Seorang diri ibu membesarkanku di sebuah pulau bernama Tatara, letaknya di bagian timur negara Nusantara. Nama Tatara berasal dari nama seorang raja yang mendirikan kota pelabuhan beradab-abad lalu: Raja Katara I.
Pelabuhan Tatara masih ada sampai saat ini; pelabuhan itu yang membuat Tatara ramai dan menjadi pompa kehidupan ekonomi Nusantara bagian timur; dan pelabuhan itu pula yang membuat ibuku datang ke Tatara untuk menjual selangkangannya kemudian menetap sampai akhir hayatnya.
Letak Tatara sangat strategis, berada di jalur pelayaran dari Pulau Besar (ibu kota negara Nusantara) ke provinsi serta kabupaten di bagian timur. Nusantara bagian timur terdiri dari puluhan pulau yang indah dan memesona; malangnya, wilayah timur sengaja dikutuk secara ekonomi sehingga semua kebutuhan pokok harus dipasok dari Pulau Besar.
Saking banyaknya pulau di bagian timur maka sistem distribusi barang dari Pulau Besar ke wilayah timur harus melewati Tatara. Ilustrasinya seperti ini: katakanlah ada 50 kontainer berisi beras harus dibawa dari Pulau Besar ke 5 kabupaten berbeda di timur, maka 50 kontainer itu mula-mula diangkut dengan sebuah kapal besar dengan tujuan Tatara lebih dulu. Sampai di Tatara, 50 kontainer itu dibongkar lalu kemudian diangkut oleh 5 kapal kecil dengan muatan masing-masing 10 kontainer menuju 5 kabupaten yang dituju. Sebenarnya jumlah muatannya lebih banyak dan sistem distribusinya lebih rumit dari itu, tapi begitulah kira-kira ilustrasi sederhana untuk menggambarkan betapa pentingnya Tatara untuk Nusantara.
Selain itu, bagian utara Tatara berbatasan langsung dengan Negara Konfederasi Mafili (NKM) sehingga sering terlihat kapal berbendara asing di Tatara.
Lantaran jauh dari ibukota Nusantara dan dekat dengan ibukota NKM, kami orang timur lebih merasa dekat dengan orang NKM daripada mayoritas orang Nusantara di Pulau Besar. Bahkan, sebelum dilarang oleh Pulau Besar yang cemburu, kebutuhan pokok di Tatara serta wilayah timur lainnya dipasok dari NKM, dan menggunakan mata uang NKM pula sebagai alat tukarnya.
Kemiskinan dan ketertinggalan Nusantara Timur membuat beberapa kelompok masyarakat berupaya memisahkan diri dari negara Nusantara dan Pulau Besar. Pemberontakan senjata terjadi di mana-mana, didukung oleh pihak NKM yang ingin agar wilayah Nusantara Timur merdeka lalu bergabung dengan mereka. Pergolakan politik itu ikut menyeret Tatara sebagai kota pelabuhan terbesar di wilayah Timur, Tatara dijadikan pintu masuk penyeludupan senjata untuk para pemberontak; akhirnya orang Tatara dituduh anti-Nusantara.
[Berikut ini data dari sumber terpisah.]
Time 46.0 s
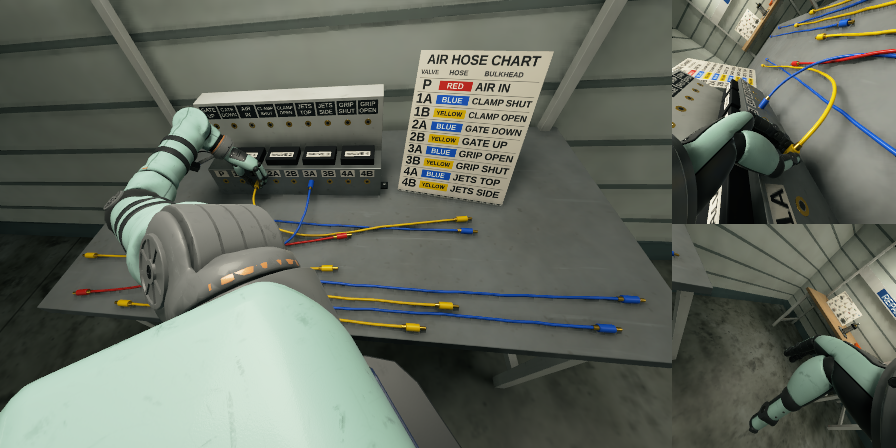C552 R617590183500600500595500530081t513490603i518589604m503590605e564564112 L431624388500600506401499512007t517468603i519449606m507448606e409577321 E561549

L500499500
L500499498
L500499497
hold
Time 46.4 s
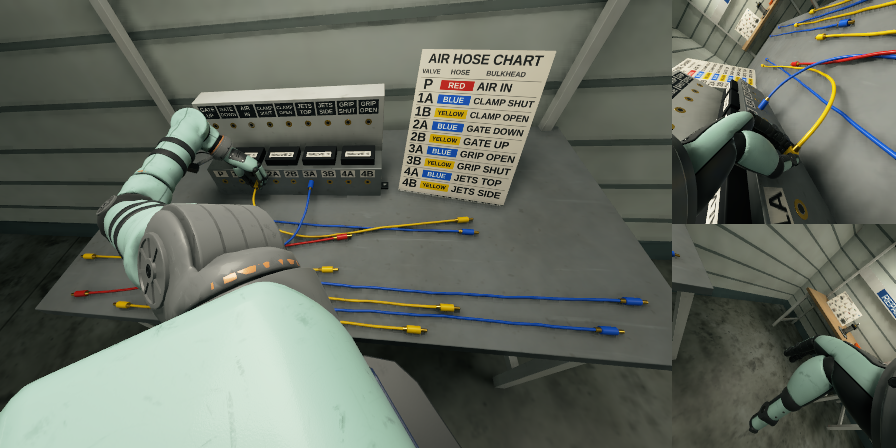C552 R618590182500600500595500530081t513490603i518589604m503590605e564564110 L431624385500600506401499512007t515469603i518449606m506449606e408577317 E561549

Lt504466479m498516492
Ancaman separatisme di wilayah timur Nusantara dan potensi ekonomi pelabuhan Tatara membuat pemerintah Nusantara menjadikan Tatara sebagai salah satu pelabuhan transit internasional. Pemerintah Nusantara melakukannya supaya wilayah timur seolah-olah diperhatikan oleh Pulau Besar lewat pembangunan Tatara. Kusebut ‘seolah-olah’ sebab kemajuan Tatara sebenarnya tidak berdampak banyak kepada orang Tatara, apalagi orang timur; sebab semua keuntungan dari perputaran uang di Tatara kembali ke kantong Pulau Besar dulu baru nanti dibagi-bagi ke pemerintah kami di timur Nusantara, [persentasinya mungkin setara royalti dari penerbit ke penulis].